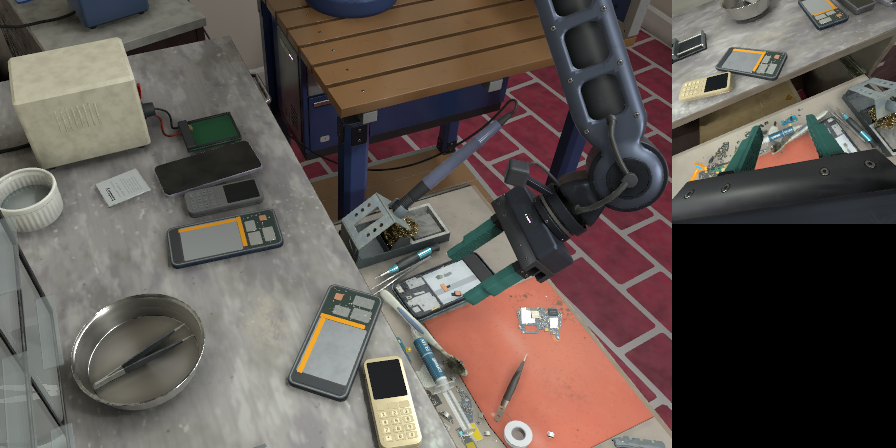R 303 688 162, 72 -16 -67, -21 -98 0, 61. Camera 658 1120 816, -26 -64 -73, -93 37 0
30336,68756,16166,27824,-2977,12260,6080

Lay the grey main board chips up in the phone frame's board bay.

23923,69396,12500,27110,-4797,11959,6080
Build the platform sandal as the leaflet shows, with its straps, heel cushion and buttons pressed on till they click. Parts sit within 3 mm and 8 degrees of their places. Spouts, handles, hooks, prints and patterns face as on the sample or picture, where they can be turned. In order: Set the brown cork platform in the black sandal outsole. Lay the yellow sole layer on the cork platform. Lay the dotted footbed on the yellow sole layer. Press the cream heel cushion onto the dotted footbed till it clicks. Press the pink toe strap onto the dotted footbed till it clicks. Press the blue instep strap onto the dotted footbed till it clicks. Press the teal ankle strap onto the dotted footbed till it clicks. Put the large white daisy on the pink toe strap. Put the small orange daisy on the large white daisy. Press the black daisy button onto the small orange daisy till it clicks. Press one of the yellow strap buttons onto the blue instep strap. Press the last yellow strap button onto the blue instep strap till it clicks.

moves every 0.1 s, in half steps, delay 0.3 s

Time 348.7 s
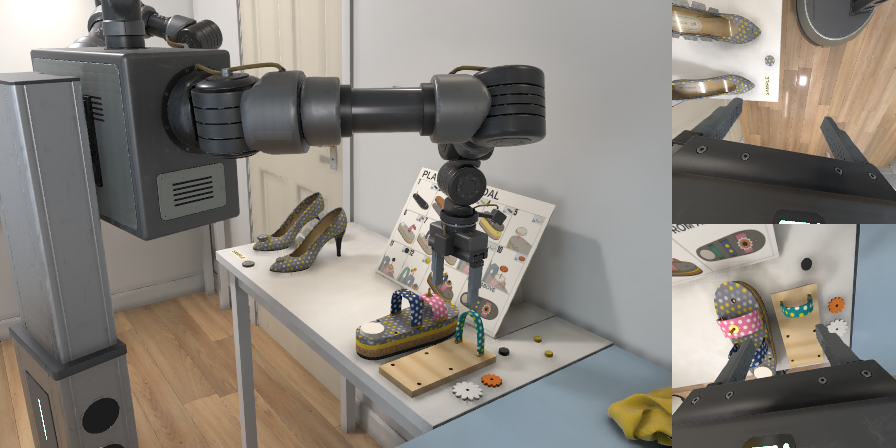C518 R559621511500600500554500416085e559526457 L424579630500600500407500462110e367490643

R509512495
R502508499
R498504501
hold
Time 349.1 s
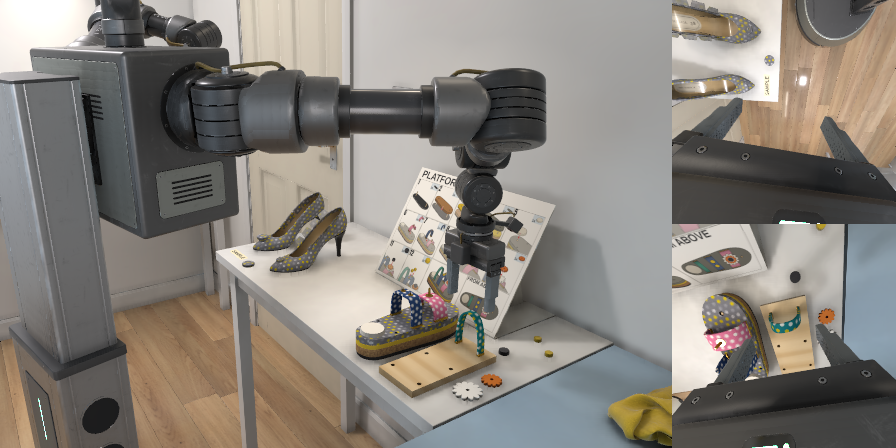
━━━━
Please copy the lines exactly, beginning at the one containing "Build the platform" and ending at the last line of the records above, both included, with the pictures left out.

Build the platform sandal as the leaflet shows, with its straps, heel cushion and buttons pressed on till they click. Parts sit within 3 mm and 8 degrees of their places. Spouts, handles, hooks, prints and patterns face as on the sample or picture, where they can be turned. In order: Set the brown cork platform in the black sandal outsole. Lay the yellow sole layer on the cork platform. Lay the dotted footbed on the yellow sole layer. Press the cream heel cushion onto the dotted footbed till it clicks. Press the pink toe strap onto the dotted footbed till it clicks. Press the blue instep strap onto the dotted footbed till it clicks. Press the teal ankle strap onto the dotted footbed till it clicks. Put the large white daisy on the pink toe strap. Put the small orange daisy on the large white daisy. Press the black daisy button onto the small orange daisy till it clicks. Press one of the yellow strap buttons onto the blue instep strap. Press the last yellow strap button onto the blue instep strap till it clicks.

moves every 0.1 s, in half steps, delay 0.3 s

Time 348.7 s
C518 R559621511500600500554500416085e559526457 L424579630500600500407500462110e367490643

R509512495
R502508499
R498504501
hold
Time 349.1 s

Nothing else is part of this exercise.